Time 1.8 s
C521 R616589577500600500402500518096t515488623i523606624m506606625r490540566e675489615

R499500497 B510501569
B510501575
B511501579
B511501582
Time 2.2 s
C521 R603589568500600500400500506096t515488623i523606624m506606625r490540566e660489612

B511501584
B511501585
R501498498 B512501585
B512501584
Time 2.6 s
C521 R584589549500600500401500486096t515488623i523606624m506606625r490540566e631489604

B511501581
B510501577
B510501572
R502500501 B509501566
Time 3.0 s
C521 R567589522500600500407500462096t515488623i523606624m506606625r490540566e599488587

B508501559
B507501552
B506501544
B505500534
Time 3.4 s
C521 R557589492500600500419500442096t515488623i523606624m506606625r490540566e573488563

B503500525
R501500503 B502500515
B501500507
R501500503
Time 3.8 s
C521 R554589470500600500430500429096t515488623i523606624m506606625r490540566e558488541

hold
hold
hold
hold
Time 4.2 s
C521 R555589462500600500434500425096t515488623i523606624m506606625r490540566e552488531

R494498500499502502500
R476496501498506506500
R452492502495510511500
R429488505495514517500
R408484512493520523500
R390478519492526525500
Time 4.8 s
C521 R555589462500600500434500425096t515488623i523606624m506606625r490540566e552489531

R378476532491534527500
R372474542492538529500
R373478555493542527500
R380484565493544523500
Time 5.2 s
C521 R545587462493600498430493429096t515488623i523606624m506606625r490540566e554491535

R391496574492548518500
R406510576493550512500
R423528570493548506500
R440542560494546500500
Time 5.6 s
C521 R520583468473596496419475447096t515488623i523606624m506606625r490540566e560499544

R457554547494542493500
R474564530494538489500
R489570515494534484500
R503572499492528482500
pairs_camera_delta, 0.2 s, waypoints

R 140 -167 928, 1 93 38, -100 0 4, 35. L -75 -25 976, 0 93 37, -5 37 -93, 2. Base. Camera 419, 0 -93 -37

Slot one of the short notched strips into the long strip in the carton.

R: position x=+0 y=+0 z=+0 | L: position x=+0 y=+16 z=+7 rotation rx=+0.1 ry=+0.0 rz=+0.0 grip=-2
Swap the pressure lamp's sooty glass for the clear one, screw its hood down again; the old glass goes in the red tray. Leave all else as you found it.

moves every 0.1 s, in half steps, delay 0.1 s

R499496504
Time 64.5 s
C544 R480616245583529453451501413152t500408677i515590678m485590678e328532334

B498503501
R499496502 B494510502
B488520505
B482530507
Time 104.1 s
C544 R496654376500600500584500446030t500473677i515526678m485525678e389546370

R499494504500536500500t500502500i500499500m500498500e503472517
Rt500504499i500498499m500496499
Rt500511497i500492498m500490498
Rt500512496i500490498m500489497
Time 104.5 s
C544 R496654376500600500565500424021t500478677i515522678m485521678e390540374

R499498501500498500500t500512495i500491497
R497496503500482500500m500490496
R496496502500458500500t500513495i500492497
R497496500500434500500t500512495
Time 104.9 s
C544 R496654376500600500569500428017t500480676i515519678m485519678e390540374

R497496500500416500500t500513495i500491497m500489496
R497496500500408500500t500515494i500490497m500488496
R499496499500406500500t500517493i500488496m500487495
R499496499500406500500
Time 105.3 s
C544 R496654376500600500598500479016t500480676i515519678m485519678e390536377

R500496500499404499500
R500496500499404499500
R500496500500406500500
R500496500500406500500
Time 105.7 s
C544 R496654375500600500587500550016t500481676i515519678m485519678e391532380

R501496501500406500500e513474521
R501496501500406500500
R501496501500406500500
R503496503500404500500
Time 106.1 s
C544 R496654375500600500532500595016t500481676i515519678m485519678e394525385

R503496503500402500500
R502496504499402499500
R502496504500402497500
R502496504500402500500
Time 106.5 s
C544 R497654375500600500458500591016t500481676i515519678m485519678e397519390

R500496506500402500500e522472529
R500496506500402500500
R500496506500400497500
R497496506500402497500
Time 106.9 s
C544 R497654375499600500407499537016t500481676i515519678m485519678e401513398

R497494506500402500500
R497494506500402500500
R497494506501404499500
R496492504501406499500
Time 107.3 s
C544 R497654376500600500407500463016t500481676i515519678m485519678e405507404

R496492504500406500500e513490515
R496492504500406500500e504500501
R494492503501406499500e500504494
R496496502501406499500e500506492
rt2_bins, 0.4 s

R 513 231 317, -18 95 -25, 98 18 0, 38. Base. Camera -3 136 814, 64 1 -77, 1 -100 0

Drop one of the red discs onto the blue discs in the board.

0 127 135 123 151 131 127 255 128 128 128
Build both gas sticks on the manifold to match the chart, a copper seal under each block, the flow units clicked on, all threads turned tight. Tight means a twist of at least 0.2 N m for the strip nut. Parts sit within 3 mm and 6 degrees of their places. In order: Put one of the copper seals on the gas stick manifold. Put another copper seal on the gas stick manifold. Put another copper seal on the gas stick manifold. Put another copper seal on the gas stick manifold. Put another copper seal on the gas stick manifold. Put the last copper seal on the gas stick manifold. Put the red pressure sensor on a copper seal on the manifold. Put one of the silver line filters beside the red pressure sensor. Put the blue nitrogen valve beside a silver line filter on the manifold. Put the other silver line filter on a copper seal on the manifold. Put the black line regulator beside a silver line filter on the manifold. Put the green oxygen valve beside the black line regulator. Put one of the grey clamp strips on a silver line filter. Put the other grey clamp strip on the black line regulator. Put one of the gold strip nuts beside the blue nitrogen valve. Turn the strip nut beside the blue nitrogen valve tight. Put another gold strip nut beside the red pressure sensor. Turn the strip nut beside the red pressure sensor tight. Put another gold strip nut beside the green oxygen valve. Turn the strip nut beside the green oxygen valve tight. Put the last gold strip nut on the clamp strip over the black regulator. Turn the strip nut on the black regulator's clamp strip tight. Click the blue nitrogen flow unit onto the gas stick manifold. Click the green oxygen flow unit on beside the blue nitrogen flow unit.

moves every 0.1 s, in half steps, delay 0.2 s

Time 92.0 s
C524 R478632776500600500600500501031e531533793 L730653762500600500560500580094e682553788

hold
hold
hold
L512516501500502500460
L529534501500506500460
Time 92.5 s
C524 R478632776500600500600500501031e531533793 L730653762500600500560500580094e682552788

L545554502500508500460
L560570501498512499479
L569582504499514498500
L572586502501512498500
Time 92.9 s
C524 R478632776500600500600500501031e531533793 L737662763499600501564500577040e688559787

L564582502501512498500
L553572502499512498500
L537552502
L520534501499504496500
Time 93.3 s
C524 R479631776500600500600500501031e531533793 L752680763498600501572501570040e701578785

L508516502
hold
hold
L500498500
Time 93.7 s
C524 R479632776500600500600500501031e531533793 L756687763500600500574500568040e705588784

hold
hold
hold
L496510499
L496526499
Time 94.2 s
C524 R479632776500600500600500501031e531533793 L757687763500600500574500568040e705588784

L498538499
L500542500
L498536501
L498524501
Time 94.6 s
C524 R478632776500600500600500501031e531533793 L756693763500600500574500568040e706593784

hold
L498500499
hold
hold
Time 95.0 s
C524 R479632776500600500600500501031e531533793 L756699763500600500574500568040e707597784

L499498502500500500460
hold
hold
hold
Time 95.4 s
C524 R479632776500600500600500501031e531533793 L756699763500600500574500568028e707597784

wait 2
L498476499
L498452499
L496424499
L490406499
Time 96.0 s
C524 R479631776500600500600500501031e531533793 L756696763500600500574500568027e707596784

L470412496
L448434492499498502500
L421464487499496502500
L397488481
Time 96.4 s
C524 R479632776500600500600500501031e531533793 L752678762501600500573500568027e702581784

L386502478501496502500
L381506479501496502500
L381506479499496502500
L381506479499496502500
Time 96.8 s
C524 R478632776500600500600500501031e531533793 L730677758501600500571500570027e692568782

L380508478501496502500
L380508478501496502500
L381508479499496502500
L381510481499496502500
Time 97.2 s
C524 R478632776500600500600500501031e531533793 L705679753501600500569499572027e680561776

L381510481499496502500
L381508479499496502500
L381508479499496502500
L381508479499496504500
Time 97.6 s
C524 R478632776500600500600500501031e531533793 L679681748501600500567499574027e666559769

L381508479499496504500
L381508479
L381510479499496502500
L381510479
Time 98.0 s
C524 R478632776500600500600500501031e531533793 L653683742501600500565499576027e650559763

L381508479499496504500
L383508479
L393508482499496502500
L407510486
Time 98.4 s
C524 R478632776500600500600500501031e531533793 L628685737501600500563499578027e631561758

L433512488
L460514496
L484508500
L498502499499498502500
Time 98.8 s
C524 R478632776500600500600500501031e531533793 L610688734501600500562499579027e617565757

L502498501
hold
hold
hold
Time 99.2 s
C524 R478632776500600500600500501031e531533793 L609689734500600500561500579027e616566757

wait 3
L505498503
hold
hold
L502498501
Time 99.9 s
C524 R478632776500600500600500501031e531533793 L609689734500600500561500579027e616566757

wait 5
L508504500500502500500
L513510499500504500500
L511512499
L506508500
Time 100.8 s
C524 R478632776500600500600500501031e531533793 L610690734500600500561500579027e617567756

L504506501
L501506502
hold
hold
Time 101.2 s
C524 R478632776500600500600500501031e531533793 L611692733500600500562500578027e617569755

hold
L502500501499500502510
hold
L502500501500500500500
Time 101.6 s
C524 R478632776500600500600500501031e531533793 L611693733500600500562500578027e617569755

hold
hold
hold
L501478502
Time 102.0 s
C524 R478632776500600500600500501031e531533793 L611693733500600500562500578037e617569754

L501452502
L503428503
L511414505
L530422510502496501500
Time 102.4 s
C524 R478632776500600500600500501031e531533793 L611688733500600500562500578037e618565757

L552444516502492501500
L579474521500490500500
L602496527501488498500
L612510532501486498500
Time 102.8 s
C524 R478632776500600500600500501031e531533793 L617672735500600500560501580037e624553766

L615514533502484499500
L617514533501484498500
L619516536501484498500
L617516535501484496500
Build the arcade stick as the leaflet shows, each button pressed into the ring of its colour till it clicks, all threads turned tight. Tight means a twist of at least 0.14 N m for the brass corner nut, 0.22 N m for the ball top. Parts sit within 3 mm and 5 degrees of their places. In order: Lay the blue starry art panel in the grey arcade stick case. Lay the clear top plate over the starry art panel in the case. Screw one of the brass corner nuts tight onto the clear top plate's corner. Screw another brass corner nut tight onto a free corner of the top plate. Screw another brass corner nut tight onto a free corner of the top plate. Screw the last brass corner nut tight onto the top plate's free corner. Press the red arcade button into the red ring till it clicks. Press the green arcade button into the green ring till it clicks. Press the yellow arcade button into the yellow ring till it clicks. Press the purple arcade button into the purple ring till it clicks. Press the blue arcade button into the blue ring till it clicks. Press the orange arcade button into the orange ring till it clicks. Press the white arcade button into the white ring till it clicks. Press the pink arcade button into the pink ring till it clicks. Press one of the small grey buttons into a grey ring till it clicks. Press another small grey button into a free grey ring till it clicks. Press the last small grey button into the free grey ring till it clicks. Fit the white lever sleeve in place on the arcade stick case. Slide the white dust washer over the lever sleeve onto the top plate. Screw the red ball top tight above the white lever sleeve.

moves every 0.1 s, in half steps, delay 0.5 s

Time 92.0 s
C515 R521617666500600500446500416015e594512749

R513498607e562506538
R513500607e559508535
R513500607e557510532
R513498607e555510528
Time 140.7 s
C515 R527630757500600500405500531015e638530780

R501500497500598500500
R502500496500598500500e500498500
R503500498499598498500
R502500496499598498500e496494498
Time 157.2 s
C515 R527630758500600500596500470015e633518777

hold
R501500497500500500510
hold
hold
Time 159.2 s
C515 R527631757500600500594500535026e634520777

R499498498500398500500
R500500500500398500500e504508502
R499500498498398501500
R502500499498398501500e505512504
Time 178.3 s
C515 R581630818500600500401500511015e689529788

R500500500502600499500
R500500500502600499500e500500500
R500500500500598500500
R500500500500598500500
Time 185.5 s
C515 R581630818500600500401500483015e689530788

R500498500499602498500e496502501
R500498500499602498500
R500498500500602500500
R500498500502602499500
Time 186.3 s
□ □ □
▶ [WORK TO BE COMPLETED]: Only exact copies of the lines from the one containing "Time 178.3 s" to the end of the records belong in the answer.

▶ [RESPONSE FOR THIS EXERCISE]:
Time 178.3 s
C515 R581630818500600500401500511015e689529788

R500500500502600499500
R500500500502600499500e500500500
R500500500500598500500
R500500500500598500500
Time 185.5 s
C515 R581630818500600500401500483015e689530788

R500498500499602498500e496502501
R500498500499602498500
R500498500500602500500
R500498500502602499500
Time 186.3 s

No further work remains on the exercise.